Weakness reference
CWE-78

OS Command Injection

OS Command Injection occurs when an application passes unsanitized user input directly to a system shell or command interpreter. An attacker can inject shell…

01Summary

OS Command Injection occurs when an application passes unsanitized user input directly to a system shell or command interpreter. An attacker can inject shell metacharacters (like |, ;, &, or backticks) to execute arbitrary commands on the server with the privileges of the web application. This is one of the most dangerous input validation flaws because it grants direct access to the operating system.

02How It Happens

Applications sometimes need to invoke system commands—to resize images, compress files, ping a host, or interact with external tools. When developers construct these commands by concatenating user input directly into a command string, they create an injection point. The shell interprets special characters in the input as command separators or operators rather than literal data. For example, a semicolon ends one command and starts another; a pipe chains commands together. If input validation is missing or incomplete, an attacker can break out of the intended command and execute anything the application's process can run.

03Real-World Impact

Successful OS command injection gives an attacker shell-level access to the server. They can read sensitive files, modify or delete data, install malware, pivot to other systems on the network, or take the application offline entirely. The impact is typically severe because the attacker operates with the same privileges as the web application process—often a dedicated user account, but sometimes root or a highly privileged service account. Even a seemingly minor command execution can become a foothold for further compromise.

04Vulnerable & Fixed Patterns

Vulnerable pattern
import subprocess
import sys

def resize_image(filename, width):
    # User input is directly interpolated into the command
    command = f"convert {filename} -resize {width}x{width} output.jpg"
    result = subprocess.run(command, shell=True, capture_output=True)
    return result.stdout

Why it's vulnerable:
The shell=True parameter causes the string to be interpreted by a shell. If filename or width contains shell metacharacters (e.g., image.jpg; rm -rf /), the attacker's injected command will execute.

Fixed pattern
import subprocess

def resize_image(filename, width):
    # Pass arguments as a list; no shell interpretation
    command = ["convert", filename, "-resize", f"{width}x{width}", "output.jpg"]
    result = subprocess.run(command, shell=False, capture_output=True)
    return result.stdout
Vulnerable pattern
<?php
function ping_host($hostname) {
    // User input concatenated directly into command
    $output = shell_exec("ping -c 4 " . $_GET['host']);
    echo $output;
}
?>

Why it's vulnerable:
The $_GET['host'] parameter is directly embedded in the shell command.

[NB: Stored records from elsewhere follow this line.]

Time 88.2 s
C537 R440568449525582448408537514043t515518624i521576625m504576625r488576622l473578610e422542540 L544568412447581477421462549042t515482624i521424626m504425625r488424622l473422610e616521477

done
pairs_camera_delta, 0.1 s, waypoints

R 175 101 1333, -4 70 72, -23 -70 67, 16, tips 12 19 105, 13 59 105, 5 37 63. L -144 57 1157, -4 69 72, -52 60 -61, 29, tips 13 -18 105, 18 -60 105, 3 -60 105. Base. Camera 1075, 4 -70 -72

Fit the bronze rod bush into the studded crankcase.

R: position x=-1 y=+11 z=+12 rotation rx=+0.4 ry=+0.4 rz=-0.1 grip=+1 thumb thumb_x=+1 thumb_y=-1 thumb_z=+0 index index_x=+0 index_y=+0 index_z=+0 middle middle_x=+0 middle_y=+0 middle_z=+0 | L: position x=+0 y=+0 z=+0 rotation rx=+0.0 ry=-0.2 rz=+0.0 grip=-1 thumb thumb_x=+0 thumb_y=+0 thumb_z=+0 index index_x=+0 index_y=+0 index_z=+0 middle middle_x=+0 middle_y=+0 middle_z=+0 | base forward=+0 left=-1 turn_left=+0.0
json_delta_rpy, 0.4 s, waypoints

An attacker can inject ; cat /etc/passwd or similar to execute additional commands.

Fixed pattern
<?php
function ping_host($hostname) {
    // Validate input against a strict allowlist
    if (!preg_match('/^[a-zA-Z0-9.-]+$/', $hostname)) {
        die("Invalid hostname");
    }
    // Use escapeshellarg() as a secondary defense
    $safe_host = escapeshellarg($hostname);
    $output = shell_exec("ping -c 4 " . $safe_host);
    echo $output;
}
?>

05Prevention Checklist

Avoid shell execution entirely.
Use language-native libraries or APIs instead of invoking system commands. For example, use image processing libraries rather than shelling out to convert.
Never use shell=True (Python) or shell_exec() (PHP) with user input.
If you must invoke a command, pass arguments as an array/list to prevent shell interpretation.
Validate and allowlist input.
Accept only expected formats (e.g., alphanumeric hostnames, numeric port numbers). Reject anything that doesn't match.
Use escapeshellarg() (PHP) or equivalent as a secondary defense,
not a primary one. It quotes arguments but is not foolproof if combined with shell=True.
Run the application with minimal privileges.
Use a dedicated, unprivileged system user account so that even if injection succeeds, the attacker's access is limited.
Log and monitor command execution.
Track which commands are being run and by whom; unusual patterns may indicate an attack in progress.

06Signs You May Already Be Affected

Check your application logs for unexpected system commands, unusual process spawning, or error messages from shell interpreters. Look for suspicious characters in request parameters (;, |, &, backticks, $()) in access logs. If you find unfamiliar files in your web root or system directories, or if system resource usage spikes unexpectedly, investigate whether command injection has been exploited.